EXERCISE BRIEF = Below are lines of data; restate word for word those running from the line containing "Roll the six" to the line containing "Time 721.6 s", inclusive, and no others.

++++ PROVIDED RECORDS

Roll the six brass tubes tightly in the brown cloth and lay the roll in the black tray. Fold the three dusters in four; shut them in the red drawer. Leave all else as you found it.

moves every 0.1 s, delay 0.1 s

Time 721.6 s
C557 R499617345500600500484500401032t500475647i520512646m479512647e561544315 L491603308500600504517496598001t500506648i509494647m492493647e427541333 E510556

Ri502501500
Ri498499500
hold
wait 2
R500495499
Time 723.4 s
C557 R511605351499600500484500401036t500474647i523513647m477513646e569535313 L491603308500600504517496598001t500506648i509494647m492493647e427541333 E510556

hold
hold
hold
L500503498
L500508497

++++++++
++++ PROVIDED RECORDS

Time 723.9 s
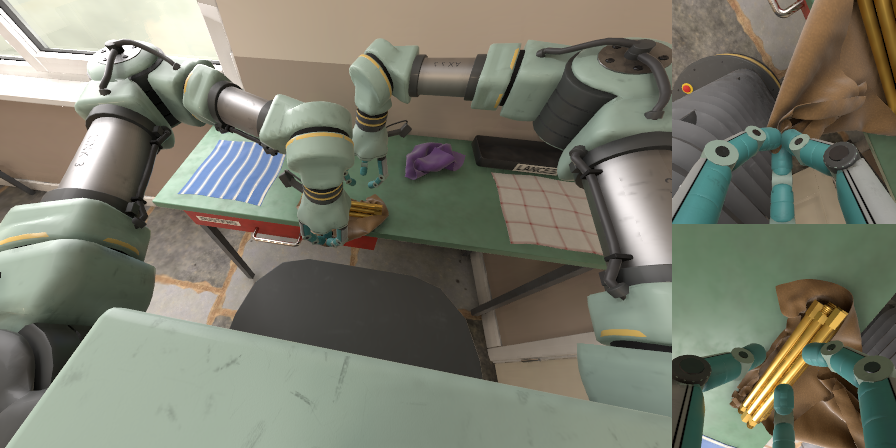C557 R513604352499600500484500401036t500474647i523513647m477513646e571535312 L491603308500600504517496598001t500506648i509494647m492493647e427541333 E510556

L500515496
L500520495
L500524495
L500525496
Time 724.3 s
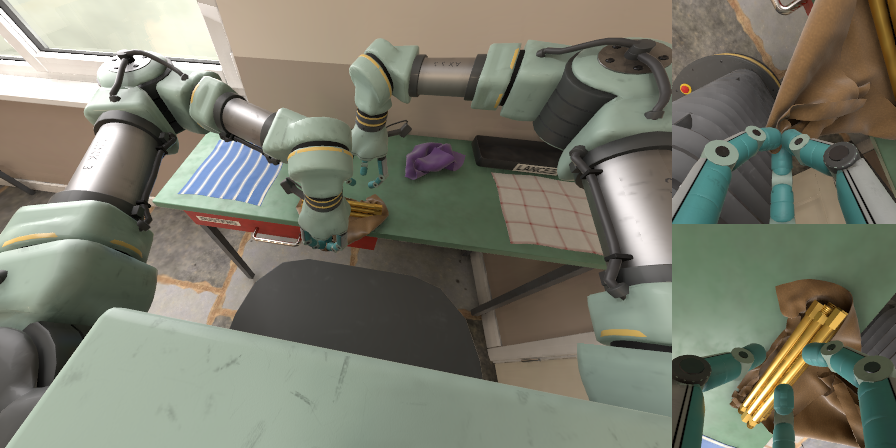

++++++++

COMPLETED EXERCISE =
Roll the six brass tubes tightly in the brown cloth and lay the roll in the black tray. Fold the three dusters in four; shut them in the red drawer. Leave all else as you found it.

moves every 0.1 s, delay 0.1 s

Time 721.6 s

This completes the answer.